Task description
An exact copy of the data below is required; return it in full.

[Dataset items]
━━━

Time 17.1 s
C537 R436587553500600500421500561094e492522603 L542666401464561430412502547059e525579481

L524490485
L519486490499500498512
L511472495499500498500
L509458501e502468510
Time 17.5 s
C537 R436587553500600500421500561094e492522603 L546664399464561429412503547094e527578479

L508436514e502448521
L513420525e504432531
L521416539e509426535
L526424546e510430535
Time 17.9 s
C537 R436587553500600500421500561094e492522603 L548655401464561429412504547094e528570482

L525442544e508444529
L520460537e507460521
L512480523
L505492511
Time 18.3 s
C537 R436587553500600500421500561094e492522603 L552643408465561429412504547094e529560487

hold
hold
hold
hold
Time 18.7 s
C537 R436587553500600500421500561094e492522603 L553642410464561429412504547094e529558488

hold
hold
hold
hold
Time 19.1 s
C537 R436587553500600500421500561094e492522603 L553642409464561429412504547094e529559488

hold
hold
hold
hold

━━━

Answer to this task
Time 17.1 s
C537 R436587553500600500421500561094e492522603 L542666401464561430412502547059e525579481

L524490485
L519486490499500498512
L511472495499500498500
L509458501e502468510
Time 17.5 s
C537 R436587553500600500421500561094e492522603 L546664399464561429412503547094e527578479

L508436514e502448521
L513420525e504432531
L521416539e509426535
L526424546e510430535
Time 17.9 s
C537 R436587553500600500421500561094e492522603 L548655401464561429412504547094e528570482

L525442544e508444529
L520460537e507460521
L512480523
L505492511
Time 18.3 s
C537 R436587553500600500421500561094e492522603 L552643408465561429412504547094e529560487

hold
hold
hold
hold
Time 18.7 s
C537 R436587553500600500421500561094e492522603 L553642410464561429412504547094e529558488

hold
hold
hold
hold
Time 19.1 s
C537 R436587553500600500421500561094e492522603 L553642409464561429412504547094e529559488

hold
hold
hold
hold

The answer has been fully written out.